The Comyns were one of the most powerful noble families in Scotland, and during the disputed succession of 1291-92 for the Scottish throne, they supported the succession of John Balliol, who became king of Scots in 1292. Four years later in 1296, when Balliol issued his rally call to arms against his overlord, King Edward I of England, the Comyns and their supporters formed the backbone of his army. The Earl of Buchan, John Comyn, and his cousin, John Comyn elder of Badenoch, brother-in-law of John Balliol, were among the first to rally and call out their armed forces, which were assembled on 22nd March outside Selkirk from where they launched an attack on Carlisle. By the 5th of April, John Balliol had formally renounced his homage to Edward I, who in turn advanced into Scotland with an army and laid siege to Berwick Upon Tweed. After sacking the town and massacring the inhabitants, Edward I moved northward to Dunbar, where he routed the Scots. It can be inferred from the Ragman Roll, which lists the names of about fifteen hundred Scottish subjects, all secular and ecclesiastical landholders who rendered homage to Edward I at Berwick on 28th August 1296, that Macrath ap Molegan had been a Balliol-Comyn supporter [22]. Macrath was one of twenty three men, several of them leading barons in the sheriffdom of Dumfries, who together made the long journey to Berwick and included, Sir Henry de Mundeville, Thomas de Coleville, Andrew de Charters, Mariot de Sutton, Patrick de Buittle, Dovenald Fitz Can, Walter de Twynholm, Thomas de Kirkconnel, Thomas de Bardonan, Robert de Moffat, and Gillemichael Mac Ethe, all of whom directly or indirectly appear to have been loyal to the cause of John Balliol.
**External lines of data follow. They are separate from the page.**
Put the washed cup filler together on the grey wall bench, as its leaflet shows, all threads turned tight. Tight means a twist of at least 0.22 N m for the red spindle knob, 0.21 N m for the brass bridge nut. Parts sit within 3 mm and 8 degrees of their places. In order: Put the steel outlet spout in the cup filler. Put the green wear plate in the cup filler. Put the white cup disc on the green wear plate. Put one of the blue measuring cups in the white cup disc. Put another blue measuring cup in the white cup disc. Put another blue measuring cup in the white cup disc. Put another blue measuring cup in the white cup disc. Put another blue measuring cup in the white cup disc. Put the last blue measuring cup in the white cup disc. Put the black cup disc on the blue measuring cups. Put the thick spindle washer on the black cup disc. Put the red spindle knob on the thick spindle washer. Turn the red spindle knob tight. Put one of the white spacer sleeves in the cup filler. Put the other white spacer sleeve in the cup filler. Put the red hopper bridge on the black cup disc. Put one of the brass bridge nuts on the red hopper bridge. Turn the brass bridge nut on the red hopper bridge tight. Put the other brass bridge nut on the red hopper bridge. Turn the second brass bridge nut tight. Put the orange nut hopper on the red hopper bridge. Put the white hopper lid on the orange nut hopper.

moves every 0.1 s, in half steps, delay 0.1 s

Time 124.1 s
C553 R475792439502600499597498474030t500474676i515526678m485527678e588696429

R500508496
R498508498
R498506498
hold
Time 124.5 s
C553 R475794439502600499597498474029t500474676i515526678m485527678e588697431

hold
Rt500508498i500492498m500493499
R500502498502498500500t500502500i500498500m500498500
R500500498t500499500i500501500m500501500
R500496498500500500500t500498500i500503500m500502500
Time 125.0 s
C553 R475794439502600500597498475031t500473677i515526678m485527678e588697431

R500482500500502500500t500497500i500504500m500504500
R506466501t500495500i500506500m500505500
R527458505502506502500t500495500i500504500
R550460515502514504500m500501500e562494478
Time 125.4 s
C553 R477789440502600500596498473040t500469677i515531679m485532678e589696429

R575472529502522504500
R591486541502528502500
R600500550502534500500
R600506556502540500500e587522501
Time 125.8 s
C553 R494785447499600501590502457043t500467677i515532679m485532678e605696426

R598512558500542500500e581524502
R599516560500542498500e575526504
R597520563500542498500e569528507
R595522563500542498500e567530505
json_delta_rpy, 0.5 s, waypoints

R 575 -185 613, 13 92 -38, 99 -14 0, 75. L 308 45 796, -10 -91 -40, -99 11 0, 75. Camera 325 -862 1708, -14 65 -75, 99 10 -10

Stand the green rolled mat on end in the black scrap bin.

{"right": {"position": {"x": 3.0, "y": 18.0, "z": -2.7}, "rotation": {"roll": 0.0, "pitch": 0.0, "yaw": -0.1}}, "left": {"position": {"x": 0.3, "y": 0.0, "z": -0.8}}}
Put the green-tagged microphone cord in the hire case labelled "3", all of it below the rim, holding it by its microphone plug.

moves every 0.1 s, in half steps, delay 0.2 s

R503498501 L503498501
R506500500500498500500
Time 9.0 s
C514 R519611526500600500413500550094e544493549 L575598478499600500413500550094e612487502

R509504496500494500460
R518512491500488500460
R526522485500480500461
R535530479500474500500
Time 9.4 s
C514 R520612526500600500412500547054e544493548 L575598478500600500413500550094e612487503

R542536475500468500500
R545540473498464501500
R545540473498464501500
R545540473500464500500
On the 3rd September 1296, Edward I granted a writ addressed to the sheriff of Dumfries, ordering him to restore to ‘Makerathe Molgan’ his lands, probably confiscated earlier that year. Walter de Twynholm, Thomas de Kirkconnel, Thomas Durant, William Polmadoc and Euphemia, widow of William of Horndene, also had their lands restored on the same day [23]. One wonders, if perhaps, these men had been implicated in the attack on the town of Carlisle, which was then under the control of Robert de Bruce, lord of Annandale. The use of the Welsh word ‘ap’ is extremely rare in Scotland, making the reference to Macrath’s name in the Ragman Roll all the more significant; it implies he was bilingual and spoke a form of Gaelic and Welsh. It also identifies him with a patronymic name, common amongst the native families of Scotland, and proves that Molegan’s name had not yet evolved into a surname. We can only speculate as to the location of Macrath’s land, but on balance, the evidence points to Nithsdale. In his book, Black wrongly states Macrath came from Wigtown. Macrath was almost certainly a feudal baron, and judging from the list of names in the Ragman Roll, he must have been a man of considerable standing. He may have been one several local barons, who with Dovenald Fitz Can and Gillemichael Mac Ethe, native lords and chiefs, received a formal letter from Edward I thanking them for putting down a rebellion the following year (1297) in Galloway.

The McRaths of Laught

In Scotland, the practice of using surnames is of late origin; they evolved slowly and often appear in changed or corrupt forms [24]. Amongst the indigenous peoples of Nithsdale, surnames begin to emerge towards the end of thirteenth century and appear to have been used first by landed families. One of the earliest instances can be traced to Richard Edgar who possessed Sanquhar Castle early in the reign of Robert the Bruce (1309-29), and is thought to have descended from Edgar, lord of Nithsdale [25]. He was the father of Donald Edgar granted the captaincy of the Clan MacGowan (Clan MacEwen) by David II (1329-71) in 1343 [26]. Another Nithsdale family, who claim descent from Fergus of Glencairn, are the Fergussons of Craigdarroch. Their first known ancestor, John Fergusson, laird of Craigdarroch, was granted the Mill of Dalmaclellan and land of Jedburgh, in the barony of Glencairn, before 1346 [27]. The personal name Macrath begins to emerge as a surname in 1376, when Patrick McRey, a variation of McRath, appears as a tenant in Tibbers in the parish of Penpont [28]. It is very likely Patrick was the father of Fergus McRei, sergeant to Edward de Crawford, proprietor of the lands of the town of Dalgarnock and Langcroft in the barony of Tibbers circa 1400 [29], and near relation to John McRath, laird of Laught, which lies near Morton Church.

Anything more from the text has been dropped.